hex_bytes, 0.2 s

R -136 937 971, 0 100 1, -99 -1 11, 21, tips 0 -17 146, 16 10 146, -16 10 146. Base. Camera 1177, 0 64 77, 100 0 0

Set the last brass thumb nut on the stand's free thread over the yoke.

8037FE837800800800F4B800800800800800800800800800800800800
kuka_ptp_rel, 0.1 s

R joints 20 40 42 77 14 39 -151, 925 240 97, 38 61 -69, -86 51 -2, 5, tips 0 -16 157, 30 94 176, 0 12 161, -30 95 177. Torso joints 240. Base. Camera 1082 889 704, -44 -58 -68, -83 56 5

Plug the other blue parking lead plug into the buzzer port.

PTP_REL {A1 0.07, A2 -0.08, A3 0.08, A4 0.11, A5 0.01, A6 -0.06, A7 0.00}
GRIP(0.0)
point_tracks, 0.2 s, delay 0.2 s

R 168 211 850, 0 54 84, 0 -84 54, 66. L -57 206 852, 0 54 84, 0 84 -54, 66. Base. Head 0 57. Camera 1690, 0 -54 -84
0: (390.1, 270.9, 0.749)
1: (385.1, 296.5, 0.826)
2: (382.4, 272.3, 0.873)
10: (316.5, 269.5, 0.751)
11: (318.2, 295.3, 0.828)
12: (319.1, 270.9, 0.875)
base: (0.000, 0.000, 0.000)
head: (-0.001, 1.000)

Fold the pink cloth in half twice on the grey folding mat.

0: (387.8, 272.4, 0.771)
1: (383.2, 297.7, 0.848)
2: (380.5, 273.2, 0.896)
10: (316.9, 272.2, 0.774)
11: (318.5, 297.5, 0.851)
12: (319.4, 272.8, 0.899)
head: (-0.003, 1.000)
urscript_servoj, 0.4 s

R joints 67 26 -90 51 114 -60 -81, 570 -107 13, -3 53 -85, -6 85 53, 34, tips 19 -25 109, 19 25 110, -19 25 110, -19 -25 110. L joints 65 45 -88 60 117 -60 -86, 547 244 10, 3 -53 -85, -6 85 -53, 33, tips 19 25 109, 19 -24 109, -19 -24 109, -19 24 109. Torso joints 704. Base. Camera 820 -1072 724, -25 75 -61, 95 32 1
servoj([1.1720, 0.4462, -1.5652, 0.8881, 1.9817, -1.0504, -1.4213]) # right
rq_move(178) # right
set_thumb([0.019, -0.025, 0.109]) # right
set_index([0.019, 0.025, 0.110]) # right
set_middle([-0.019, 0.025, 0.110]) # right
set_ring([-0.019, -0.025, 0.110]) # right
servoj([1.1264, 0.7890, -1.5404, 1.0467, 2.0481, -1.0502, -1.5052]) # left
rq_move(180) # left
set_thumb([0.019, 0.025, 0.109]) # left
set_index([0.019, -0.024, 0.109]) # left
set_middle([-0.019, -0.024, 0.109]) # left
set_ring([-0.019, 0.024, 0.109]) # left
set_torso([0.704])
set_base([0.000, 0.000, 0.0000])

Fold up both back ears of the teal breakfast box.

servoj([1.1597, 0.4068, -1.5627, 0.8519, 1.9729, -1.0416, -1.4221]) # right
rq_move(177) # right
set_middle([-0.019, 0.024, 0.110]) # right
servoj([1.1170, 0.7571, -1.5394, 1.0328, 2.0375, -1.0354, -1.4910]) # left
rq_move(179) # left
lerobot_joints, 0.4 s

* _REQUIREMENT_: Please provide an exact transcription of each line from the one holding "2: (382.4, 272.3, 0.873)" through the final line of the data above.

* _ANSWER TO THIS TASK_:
2: (382.4, 272.3, 0.873)
10: (316.5, 269.5, 0.751)
11: (318.2, 295.3, 0.828)
12: (319.1, 270.9, 0.875)
base: (0.000, 0.000, 0.000)
head: (-0.001, 1.000)

Fold the pink cloth in half twice on the grey folding mat.

0: (387.8, 272.4, 0.771)
1: (383.2, 297.7, 0.848)
2: (380.5, 273.2, 0.896)
10: (316.9, 272.2, 0.774)
11: (318.5, 297.5, 0.851)
12: (319.4, 272.8, 0.899)
head: (-0.003, 1.000)
urscript_servoj, 0.4 s

R joints 67 26 -90 51 114 -60 -81, 570 -107 13, -3 53 -85, -6 85 53, 34, tips 19 -25 109, 19 25 110, -19 25 110, -19 -25 110. L joints 65 45 -88 60 117 -60 -86, 547 244 10, 3 -53 -85, -6 85 -53, 33, tips 19 25 109, 19 -24 109, -19 -24 109, -19 24 109. Torso joints 704. Base. Camera 820 -1072 724, -25 75 -61, 95 32 1
servoj([1.1720, 0.4462, -1.5652, 0.8881, 1.9817, -1.0504, -1.4213]) # right
rq_move(178) # right
set_thumb([0.019, -0.025, 0.109]) # right
set_index([0.019, 0.025, 0.110]) # right
set_middle([-0.019, 0.025, 0.110]) # right
set_ring([-0.019, -0.025, 0.110]) # right
servoj([1.1264, 0.7890, -1.5404, 1.0467, 2.0481, -1.0502, -1.5052]) # left
rq_move(180) # left
set_thumb([0.019, 0.025, 0.109]) # left
set_index([0.019, -0.024, 0.109]) # left
set_middle([-0.019, -0.024, 0.109]) # left
set_ring([-0.019, 0.024, 0.109]) # left
set_torso([0.704])
set_base([0.000, 0.000, 0.0000])

Fold up both back ears of the teal breakfast box.

servoj([1.1597, 0.4068, -1.5627, 0.8519, 1.9729, -1.0416, -1.4221]) # right
rq_move(177) # right
set_middle([-0.019, 0.024, 0.110]) # right
servoj([1.1170, 0.7571, -1.5394, 1.0328, 2.0375, -1.0354, -1.4910]) # left
rq_move(179) # left
lerobot_joints, 0.4 s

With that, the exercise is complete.